Population on 1 January by age group, sex and NUTS 3 region

Name of DAG: demo_r_pjangrp3

indic_de unit geo time value downloaded_at
0 DEPRATIO1 PC AL 2014 46.1 2021-01-15 16:59:59.706976
1 DEPRATIO1 PC AL 2015 45.9 2021-01-15 16:59:59.706976
2 DEPRATIO1 PC AL 2016 45.5 2021-01-15 16:59:59.706976
3 DEPRATIO1 PC AL 2017 45.5 2021-01-15 16:59:59.706976
4 DEPRATIO1 PC AL 2018 45.4 2021-01-15 16:59:59.706976

This dataset contains 764 463 rows of data.

Data set 2

Population: Structure indicators by NUTS 3 region

Name of DAG: demo_r_pjanind3

indic_de unit geo time value downloaded_at
0 DEPRATIO1 PC AL 2014 46.1 2021-01-15 16:59:59.706976
1 DEPRATIO1 PC AL 2015 45.9 2021-01-15 16:59:59.706976
2 DEPRATIO1 PC AL 2016 45.5 2021-01-15 16:59:59.706976
3 DEPRATIO1 PC AL 2017 45.5 2021-01-15 16:59:59.706976
4 DEPRATIO1 PC AL 2018 45.4 2021-01-15 16:59:59.706976

This dataset contains 540 166 rows of data.

Data set 3

Citation: ESS Round 9: European Social Survey Round 9 Data (2018).
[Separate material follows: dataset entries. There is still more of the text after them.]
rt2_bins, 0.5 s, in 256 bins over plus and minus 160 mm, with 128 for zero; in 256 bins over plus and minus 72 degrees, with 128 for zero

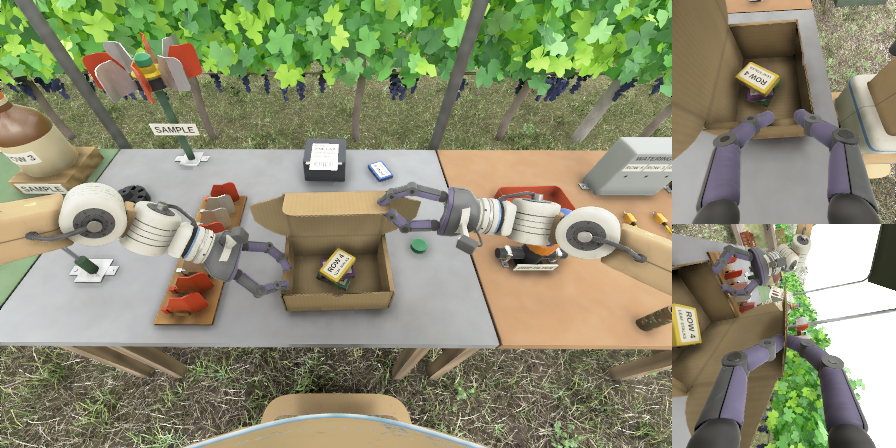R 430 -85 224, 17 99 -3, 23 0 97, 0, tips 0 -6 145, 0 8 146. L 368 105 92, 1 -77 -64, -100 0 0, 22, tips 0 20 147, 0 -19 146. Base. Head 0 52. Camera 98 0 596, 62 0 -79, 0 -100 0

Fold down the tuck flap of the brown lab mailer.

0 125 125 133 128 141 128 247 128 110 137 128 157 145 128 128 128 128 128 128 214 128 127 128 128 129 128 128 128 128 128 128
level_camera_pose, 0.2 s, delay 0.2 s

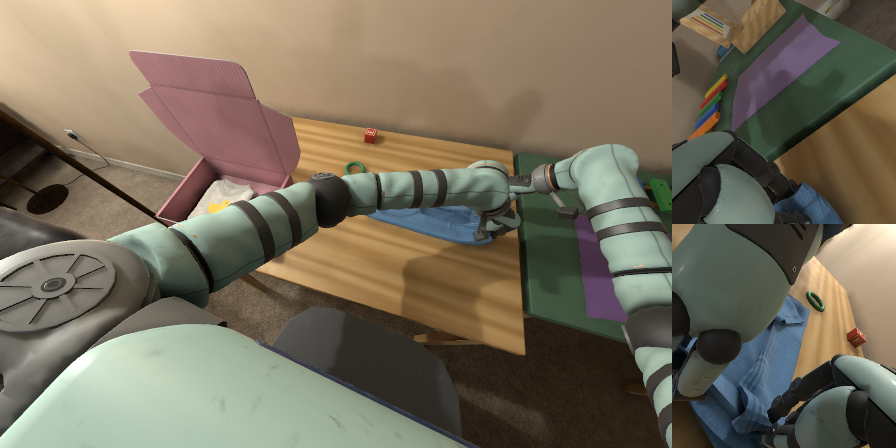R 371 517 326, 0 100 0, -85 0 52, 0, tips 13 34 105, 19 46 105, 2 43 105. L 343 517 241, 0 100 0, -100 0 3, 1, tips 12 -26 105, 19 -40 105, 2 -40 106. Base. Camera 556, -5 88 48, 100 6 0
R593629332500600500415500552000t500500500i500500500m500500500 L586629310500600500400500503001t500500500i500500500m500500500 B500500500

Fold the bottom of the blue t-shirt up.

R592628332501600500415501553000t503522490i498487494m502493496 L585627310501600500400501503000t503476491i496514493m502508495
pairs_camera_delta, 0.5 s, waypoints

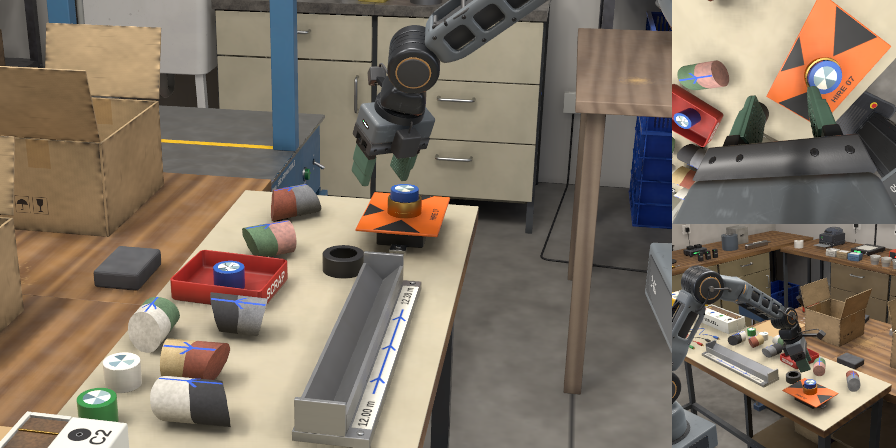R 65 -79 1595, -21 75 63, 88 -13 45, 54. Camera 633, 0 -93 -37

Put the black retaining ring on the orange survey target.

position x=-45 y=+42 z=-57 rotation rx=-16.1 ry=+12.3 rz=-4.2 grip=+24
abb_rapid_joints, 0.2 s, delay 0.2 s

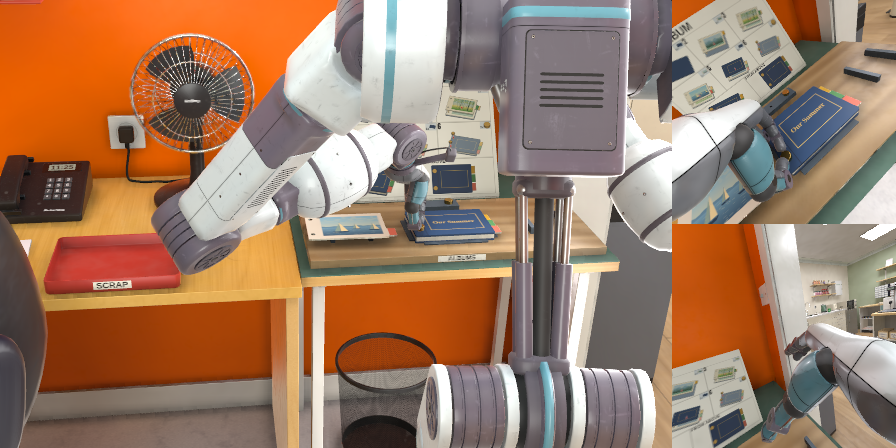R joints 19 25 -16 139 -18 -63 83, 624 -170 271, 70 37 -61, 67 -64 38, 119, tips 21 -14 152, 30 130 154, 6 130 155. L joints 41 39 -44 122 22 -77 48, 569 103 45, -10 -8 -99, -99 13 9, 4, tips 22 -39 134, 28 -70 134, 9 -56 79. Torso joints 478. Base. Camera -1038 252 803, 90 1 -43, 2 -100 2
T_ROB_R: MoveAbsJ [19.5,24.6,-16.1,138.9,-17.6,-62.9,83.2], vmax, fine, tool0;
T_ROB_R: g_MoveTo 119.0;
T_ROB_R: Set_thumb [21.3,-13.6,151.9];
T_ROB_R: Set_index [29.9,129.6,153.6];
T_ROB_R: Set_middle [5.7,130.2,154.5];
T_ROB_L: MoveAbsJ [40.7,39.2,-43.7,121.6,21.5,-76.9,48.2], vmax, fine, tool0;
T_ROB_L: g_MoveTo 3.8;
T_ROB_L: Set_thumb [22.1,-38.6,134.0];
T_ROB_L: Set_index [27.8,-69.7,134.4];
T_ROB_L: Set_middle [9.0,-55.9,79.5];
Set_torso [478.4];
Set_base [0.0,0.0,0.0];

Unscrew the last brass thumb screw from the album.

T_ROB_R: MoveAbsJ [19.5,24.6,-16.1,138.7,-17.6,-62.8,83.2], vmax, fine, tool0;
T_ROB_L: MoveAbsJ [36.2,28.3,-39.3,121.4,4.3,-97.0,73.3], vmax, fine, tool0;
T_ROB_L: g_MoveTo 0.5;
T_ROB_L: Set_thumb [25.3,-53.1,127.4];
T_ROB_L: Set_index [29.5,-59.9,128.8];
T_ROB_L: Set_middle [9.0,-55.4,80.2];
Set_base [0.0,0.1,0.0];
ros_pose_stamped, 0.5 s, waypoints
Data file edition 3.0. NSD - Norwegian Centre for Research Data, Norway – Data Archive and distributor of ESS data for ESS ERIC. doi:10.21338/NSD-ESS9-2018.

Name of DAG: ESS9

idno region regunit cntry nwspol netusoft netustm ppltrst pplfair pplhlp polintr psppsgva actrolga psppipla cptppola trstprl trstlgl trstplc trstplt trstprt trstep trstun
0 27 AT22 2 AT 60 5 180 2 2 2 3 3 2 2 2 5 10 10 5 5 5 5
1 137 AT21 2 AT 10 5 20 7 8 7 2 3 2 3 2 7 8 8 3 4 5 2
2 194 AT33 2 AT 60 4 180 5 7 7 4 2 1 3 2 6 8 8 5 5 5 5
3 208 AT21 2 AT 45 5 120 3 9 5 3 2 2 3 1 0 5 8 3 3 0 2
4 220 AT32 2 AT 30 1 nan 5 8 4 2 1 1 1 3 7 8 8 7 7 5 5

This dataset contains 49 519 rows of data.

What if the data was increased by 100x?

Since the project used Redshift, one way to handle a 100-fold increase in data would be to add more clusters, or increase the node types.
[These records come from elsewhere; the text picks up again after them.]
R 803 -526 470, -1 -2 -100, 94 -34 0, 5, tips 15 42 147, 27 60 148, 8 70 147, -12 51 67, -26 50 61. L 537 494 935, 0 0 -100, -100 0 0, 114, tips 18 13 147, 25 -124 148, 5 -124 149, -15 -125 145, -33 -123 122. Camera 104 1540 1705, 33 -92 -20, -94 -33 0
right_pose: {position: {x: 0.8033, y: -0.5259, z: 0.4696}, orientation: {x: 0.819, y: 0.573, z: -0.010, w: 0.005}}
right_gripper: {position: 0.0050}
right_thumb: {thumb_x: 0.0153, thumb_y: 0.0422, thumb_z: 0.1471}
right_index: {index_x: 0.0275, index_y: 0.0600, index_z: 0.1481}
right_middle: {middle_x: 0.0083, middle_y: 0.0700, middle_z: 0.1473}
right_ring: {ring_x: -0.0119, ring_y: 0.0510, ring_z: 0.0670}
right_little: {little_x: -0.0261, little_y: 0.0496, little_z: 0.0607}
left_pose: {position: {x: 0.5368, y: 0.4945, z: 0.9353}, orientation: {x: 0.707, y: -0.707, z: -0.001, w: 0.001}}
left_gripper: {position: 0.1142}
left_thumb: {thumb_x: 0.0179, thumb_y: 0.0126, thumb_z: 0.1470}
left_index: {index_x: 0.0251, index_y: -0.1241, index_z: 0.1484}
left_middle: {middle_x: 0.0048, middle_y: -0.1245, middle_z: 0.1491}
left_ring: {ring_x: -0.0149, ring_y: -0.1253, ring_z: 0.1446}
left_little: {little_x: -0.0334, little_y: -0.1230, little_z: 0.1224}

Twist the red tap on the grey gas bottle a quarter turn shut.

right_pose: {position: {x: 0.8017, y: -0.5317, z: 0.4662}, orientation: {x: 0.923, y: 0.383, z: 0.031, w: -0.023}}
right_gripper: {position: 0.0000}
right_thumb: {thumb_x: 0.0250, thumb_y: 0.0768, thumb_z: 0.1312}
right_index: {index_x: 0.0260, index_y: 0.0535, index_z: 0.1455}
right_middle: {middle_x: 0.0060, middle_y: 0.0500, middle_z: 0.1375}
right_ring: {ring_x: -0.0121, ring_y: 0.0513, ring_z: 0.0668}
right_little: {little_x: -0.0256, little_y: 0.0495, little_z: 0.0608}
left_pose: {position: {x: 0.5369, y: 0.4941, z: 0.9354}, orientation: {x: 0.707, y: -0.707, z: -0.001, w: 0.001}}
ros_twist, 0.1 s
The downloading from the API should also be able to handle this, as it is divided into multiple subtasks.

What if the pipeline were to run every day, at 7 am?

This is already taken care of, since the project uses Airflow.

What if the database needed to be accessed by 100+ people?

Amazon Redshift should be able to scale in order to handle access from 100 + people.

How to run

Requirements:

  • Docker compose must be installed
  • A file called .env with the following variables:
    • AIRFLOW__CORE__SQL_ALCHEMY_CONN
    • AIRFLOW__CORE__EXECUTOR
    • AIRFLOW__CORE__FERNET_KEY
    • POSTGRES_USER
    • POSTGRES_PASSWORD
    • POSTGRES_DB
  • An AWS S3 bucket, with the bucket name assigned to the Airflow variable s3_bucket_name
  • An AWS Redshift instance with the credentials stored with the Airflow Conn Id redshift
  • AWS credentials stored with the Airflow Conn Id aws_credentials
  • Airflow can be run with the command docker-compose up. The DAGs should then be available in the Airflow UI.